Step 3: Respond to the User
Always include
- The ETF name and ticker
- Market price and NAV with the calculation shown
- Premium/discount percentage clearly labeled
- Context: is this deviation normal for this ETF category?
Always caveat
- NAV data from Yahoo Finance reflects the most recent official NAV (typically end of prior trading day) — it is not real-time
- Market price may have a 15-minute delay depending on the exchange
- Premium/discount can change rapidly during market hours — this is a snapshot, not a live feed
- Small premiums/discounts (< bid-ask spread) are market microstructure noise, not real mispricing
- Never recommend buying or selling based on premium/discount alone — present the data and let the user decide
Formatting
- Use markdown tables for multi-ETF comparisons
- Show the formula:
Premium/Discount = (Market Price - NAV) / NAV x 100
- Use color indicators in text: "trading at a 0.45% discount" or "at a 1.2% premium"

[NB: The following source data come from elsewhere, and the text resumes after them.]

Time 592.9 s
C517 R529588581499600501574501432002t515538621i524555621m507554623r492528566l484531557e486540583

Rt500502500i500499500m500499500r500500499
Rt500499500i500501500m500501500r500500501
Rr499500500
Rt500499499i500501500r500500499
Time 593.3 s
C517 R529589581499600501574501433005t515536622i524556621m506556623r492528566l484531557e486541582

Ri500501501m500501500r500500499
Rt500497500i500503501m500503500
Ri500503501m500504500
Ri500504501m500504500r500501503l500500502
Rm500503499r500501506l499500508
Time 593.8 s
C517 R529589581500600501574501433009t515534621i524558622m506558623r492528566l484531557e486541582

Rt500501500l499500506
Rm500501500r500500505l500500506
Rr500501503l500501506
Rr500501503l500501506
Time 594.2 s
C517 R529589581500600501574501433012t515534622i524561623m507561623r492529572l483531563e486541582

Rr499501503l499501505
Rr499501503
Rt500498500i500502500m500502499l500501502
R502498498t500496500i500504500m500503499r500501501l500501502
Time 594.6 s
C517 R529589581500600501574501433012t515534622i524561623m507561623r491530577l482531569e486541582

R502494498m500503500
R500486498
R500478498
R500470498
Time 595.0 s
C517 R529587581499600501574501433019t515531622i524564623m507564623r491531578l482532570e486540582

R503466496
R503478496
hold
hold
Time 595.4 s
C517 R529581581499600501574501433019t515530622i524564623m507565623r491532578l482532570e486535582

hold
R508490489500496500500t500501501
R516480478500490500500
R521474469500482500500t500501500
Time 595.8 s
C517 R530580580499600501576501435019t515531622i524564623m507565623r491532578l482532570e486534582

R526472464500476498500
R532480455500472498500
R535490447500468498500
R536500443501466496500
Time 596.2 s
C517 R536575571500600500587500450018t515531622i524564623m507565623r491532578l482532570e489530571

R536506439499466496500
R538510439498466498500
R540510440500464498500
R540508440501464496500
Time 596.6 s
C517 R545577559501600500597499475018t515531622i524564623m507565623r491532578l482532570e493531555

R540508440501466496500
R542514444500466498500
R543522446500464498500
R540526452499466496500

- Round percentages to 2-4 decimal places depending on magnitude
Reference Files
references/etf_premium_reference.md— Detailed formulas, category-specific benchmarks, common ETF universe list, and background on the creation/redemption mechanism that drives premiums
references/gamma_squeeze_reference.md— Premium decomposition framework, Black-Scholes gamma + GEX formulas with both SqueezeMetrics and customer-net-long conventions, convergence-timeline framework (hours/days/weeks), gamma-squeeze vs routine-rally diagnostic table, and a worked example. Read this before running Sub-Skill E.
Read the reference files for deeper technical detail on ETF premium/discount mechanics, historical context, and the gamma-squeeze decomposition methodology.